Nine teams of expert developers from Creative Assembly spent an hour sitting down with the 14 year old students to understand their concepts as part of the discovery process. The teams then had 48 hours to create the games, ready for the students and their parents to play – if you’re interested, they also released a video documenting the process, which you can watch below:
Tim Heaton, Creative Assembly’s Studio Director and EVP of Sega Studios, said: “Working with BAFTA, we’ve been able to challenge students’ perceptions of games and give them a valuable first-hand insight into the development process. We know that diversity breeds innovation and we want to inspire more young people from all backgrounds to consider careers in the games industry and to recognise that it is an incredibly creative and professionally rewarding place to be.”
Melissa Phillips, Games Event Producer at BAFTA, said: “It has been fantastic to work alongside Creative Assembly to bring the BAFTA Young Game Designers initiative to Millais School. It is so important to provide visible role models for young people and encourage them to express their creative ideas. We’ve enjoyed helping to connect the students with industry professionals to turn their game concepts into reality.”

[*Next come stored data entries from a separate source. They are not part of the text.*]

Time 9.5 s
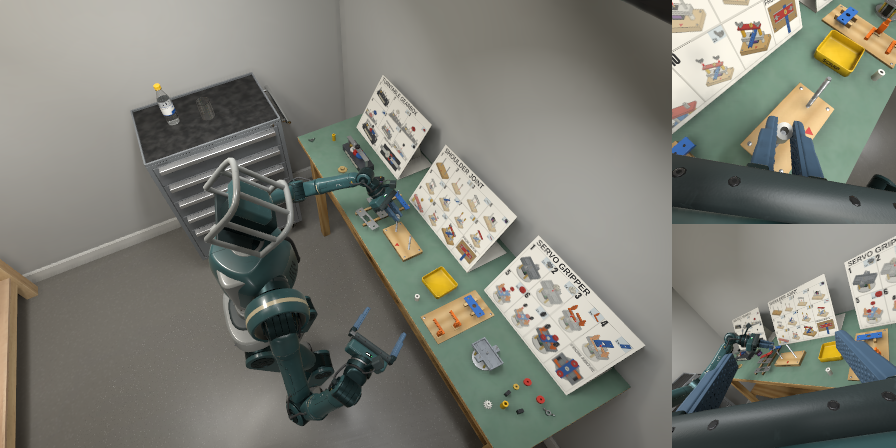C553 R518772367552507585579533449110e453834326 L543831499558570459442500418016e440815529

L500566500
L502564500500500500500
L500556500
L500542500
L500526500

Sammi McEwan, Concept Artist at Creative Assembly, said: “Meeting the students from the local girl’s school was a great experience. When I was their age, being in the games industry was my dream so I wanted to share some of my experiences with them and give them some advice. It was fun to meet them and I hope that they liked the game we made.”
Zongyi Chen, Lead Character Artist at Creative Assembly, said: “It was an absolute joy to meet the students at the end and see how pleased they were with what we made for them. This game jam has been such an incredibly positive experience for us and I really hope it has made a difference to how these young people see the industry.”
As the UK continues to face a digital skills gap, with Engineering UK estimating the shortfall of UK engineering graduates to be 20,000, this is a particularly important area to encourage young people to focus on. As well as this, only 8% of the UK’s current engineering workforce are women – the lowest number across the whole of Europe. Creative Assembly’s Legacy Project aims to educate and inspire young people into the industry through a number of initiatives with local schools, leading UK partners like BAFTA and Digital Schoolhouse, and on University-level curriculums, like the East London Academy of Music and Arts.